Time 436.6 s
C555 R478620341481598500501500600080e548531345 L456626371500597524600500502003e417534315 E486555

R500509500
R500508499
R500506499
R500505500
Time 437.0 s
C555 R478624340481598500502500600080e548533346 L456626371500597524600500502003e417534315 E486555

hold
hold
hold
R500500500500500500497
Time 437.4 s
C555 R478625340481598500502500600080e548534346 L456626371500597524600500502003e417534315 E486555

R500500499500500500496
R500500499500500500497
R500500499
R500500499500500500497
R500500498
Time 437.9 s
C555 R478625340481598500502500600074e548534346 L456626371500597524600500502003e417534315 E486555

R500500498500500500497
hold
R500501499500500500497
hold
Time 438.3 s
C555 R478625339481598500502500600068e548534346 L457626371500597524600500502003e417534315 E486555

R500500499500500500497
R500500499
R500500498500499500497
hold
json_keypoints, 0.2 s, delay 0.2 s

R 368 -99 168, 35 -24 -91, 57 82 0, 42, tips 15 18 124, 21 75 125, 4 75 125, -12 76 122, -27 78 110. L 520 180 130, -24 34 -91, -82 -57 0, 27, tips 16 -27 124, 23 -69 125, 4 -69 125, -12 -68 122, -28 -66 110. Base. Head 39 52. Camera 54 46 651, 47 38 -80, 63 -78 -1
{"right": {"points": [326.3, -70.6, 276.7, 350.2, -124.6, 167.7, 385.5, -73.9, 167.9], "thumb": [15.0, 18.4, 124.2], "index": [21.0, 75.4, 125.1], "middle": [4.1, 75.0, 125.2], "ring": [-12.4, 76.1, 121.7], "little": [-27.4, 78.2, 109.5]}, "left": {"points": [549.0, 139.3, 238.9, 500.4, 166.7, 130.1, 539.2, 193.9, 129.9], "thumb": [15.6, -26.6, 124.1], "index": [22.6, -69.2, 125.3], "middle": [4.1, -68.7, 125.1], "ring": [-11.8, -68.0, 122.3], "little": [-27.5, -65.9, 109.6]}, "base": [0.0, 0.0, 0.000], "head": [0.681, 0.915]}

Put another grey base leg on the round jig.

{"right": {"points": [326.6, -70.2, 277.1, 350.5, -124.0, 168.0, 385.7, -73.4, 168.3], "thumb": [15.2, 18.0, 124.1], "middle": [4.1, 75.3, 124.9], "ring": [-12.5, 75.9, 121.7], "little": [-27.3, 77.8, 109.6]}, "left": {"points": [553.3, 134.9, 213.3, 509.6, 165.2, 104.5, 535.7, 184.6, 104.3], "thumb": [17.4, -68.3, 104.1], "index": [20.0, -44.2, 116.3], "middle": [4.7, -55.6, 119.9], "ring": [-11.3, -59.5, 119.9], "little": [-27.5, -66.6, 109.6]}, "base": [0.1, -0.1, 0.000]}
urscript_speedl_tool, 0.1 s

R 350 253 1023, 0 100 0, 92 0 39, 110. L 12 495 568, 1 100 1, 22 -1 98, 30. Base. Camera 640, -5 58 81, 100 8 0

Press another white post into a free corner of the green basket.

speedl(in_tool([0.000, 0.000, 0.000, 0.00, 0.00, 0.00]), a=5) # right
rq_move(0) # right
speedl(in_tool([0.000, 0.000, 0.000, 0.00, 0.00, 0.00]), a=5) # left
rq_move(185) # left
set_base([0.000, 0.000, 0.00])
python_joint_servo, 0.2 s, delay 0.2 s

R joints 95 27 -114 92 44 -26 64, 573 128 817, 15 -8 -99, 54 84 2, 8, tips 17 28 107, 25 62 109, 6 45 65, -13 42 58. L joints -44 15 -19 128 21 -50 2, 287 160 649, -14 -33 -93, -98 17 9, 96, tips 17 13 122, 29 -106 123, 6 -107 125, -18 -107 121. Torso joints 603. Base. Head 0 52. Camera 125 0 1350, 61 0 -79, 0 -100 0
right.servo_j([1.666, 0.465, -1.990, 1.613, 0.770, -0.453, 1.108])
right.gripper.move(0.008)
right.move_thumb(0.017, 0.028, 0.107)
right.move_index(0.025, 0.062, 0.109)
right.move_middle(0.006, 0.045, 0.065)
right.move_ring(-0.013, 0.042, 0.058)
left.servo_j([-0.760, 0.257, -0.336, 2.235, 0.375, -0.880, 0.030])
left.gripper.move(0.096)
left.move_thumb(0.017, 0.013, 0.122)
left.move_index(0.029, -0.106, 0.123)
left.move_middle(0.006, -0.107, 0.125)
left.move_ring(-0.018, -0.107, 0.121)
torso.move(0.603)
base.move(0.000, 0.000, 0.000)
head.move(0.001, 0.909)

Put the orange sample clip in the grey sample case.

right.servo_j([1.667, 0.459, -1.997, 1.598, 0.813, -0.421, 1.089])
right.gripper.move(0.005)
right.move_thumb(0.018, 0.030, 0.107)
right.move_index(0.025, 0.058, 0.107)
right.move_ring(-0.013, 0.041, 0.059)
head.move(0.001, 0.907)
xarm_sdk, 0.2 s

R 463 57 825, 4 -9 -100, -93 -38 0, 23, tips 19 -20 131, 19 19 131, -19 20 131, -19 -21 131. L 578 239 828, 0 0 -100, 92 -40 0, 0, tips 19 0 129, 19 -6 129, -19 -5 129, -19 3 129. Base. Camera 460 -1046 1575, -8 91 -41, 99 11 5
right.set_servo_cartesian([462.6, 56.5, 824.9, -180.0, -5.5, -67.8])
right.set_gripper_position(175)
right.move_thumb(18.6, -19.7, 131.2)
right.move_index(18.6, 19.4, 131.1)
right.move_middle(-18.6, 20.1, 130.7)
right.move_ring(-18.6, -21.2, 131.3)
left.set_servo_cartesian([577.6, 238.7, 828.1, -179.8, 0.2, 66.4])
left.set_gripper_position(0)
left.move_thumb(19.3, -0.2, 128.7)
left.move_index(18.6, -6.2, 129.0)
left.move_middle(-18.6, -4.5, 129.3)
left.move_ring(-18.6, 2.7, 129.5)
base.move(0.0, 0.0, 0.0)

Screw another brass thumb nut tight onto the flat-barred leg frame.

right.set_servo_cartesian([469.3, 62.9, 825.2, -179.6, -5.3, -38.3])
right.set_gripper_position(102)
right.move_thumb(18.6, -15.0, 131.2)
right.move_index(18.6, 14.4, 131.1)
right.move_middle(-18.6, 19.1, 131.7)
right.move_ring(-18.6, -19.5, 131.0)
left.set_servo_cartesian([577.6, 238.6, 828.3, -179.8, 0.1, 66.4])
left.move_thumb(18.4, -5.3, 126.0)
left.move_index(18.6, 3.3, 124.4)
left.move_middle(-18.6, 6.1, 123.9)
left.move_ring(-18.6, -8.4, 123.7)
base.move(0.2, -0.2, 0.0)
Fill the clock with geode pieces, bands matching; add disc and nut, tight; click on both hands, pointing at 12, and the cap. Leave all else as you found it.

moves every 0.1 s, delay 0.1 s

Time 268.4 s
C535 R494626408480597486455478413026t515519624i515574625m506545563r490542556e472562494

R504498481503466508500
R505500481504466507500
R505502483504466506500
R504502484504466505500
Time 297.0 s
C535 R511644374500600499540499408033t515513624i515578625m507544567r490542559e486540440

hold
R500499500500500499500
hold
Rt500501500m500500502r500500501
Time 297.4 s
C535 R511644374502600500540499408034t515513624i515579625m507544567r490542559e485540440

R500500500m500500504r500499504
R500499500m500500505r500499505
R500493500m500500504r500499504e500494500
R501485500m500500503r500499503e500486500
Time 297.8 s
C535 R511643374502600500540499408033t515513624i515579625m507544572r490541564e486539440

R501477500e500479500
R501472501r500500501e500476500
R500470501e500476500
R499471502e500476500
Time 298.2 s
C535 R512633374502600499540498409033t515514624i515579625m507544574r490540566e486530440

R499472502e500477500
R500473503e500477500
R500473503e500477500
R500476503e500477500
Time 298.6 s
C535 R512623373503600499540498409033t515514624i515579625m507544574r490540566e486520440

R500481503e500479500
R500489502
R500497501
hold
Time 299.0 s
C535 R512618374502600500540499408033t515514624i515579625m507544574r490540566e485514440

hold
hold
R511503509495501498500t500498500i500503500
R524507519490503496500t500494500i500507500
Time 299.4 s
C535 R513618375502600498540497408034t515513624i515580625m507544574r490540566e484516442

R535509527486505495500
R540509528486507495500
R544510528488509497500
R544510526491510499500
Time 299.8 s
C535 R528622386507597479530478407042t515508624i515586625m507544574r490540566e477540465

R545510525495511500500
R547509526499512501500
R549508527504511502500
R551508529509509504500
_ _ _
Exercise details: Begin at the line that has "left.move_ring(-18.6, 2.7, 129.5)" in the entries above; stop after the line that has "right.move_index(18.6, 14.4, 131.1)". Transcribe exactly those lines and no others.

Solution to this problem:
left.move_ring(-18.6, 2.7, 129.5)
base.move(0.0, 0.0, 0.0)

Screw another brass thumb nut tight onto the flat-barred leg frame.

right.set_servo_cartesian([469.3, 62.9, 825.2, -179.6, -5.3, -38.3])
right.set_gripper_position(102)
right.move_thumb(18.6, -15.0, 131.2)
right.move_index(18.6, 14.4, 131.1)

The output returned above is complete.